The rumble of thousands of horse hooves grew and drowned out the battle cry. My unit was ordered to form a spear wall with our naginata. The red-armored horsemen charged down the hill towards us as I braced myself. My two dogs, barking up the hill, stood firm next to me, ready. Then, from behind us we heard another battle cry. More Takeda horsemen coming at us up the hill! We had been flanked and were in a terrible position.
Some of my brothers foolishly broke and ran. They were the first to die. Another naginata unit was called in immediately behind us to face the horsemen to our rear. As both cavalry units rushed our positions, we all braced our pole staffs and let out a battle cry of our own. Horseflesh, blood, and broken armor flew everywhere as both units of cavalry smashed into us. My dogs charged the horses, nimbly running amongst them, snapping at their vulnerable legs. Wave after wave of cavalry tried to break us and some of my brothers who remained to fight were taken down. All along the line men went down with the most gruesome wounds.
The Takeda took heavy casualties, our naginata acting as huge hooks and spears, dragging them from their horses and ripping through their armor. As they wheeled around to charge again, thousands of armored samurai archers appeared all around us.

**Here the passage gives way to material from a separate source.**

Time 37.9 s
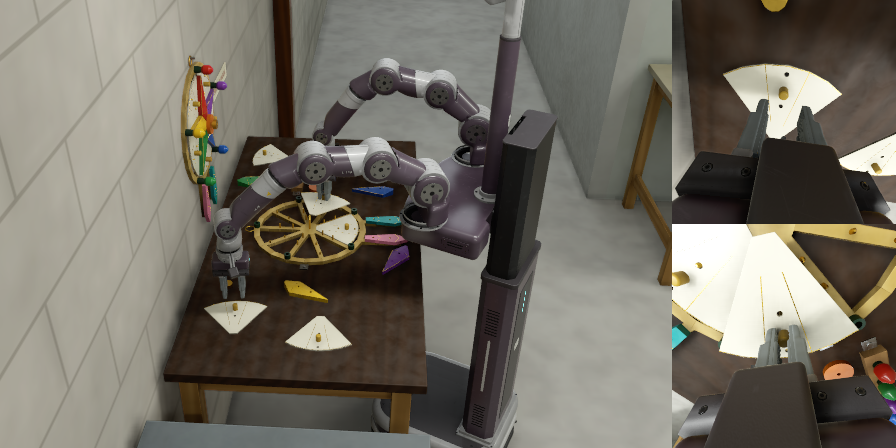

I am ashamed to say that ultimately my entire unit broke and ran upon seeing the archers. The battle was lost when we broke formation and were easy pickings for the cavalry. All was chaos as thousands of monks scattered like rats and ran for their lives. Screaming, I watched dozens of my brothers get brutally mowed down. The Takeda pursued us far into South Shinano until they finally tired of the slaughter. Months were needed to rebuild and try again, and my want for revenge only grew.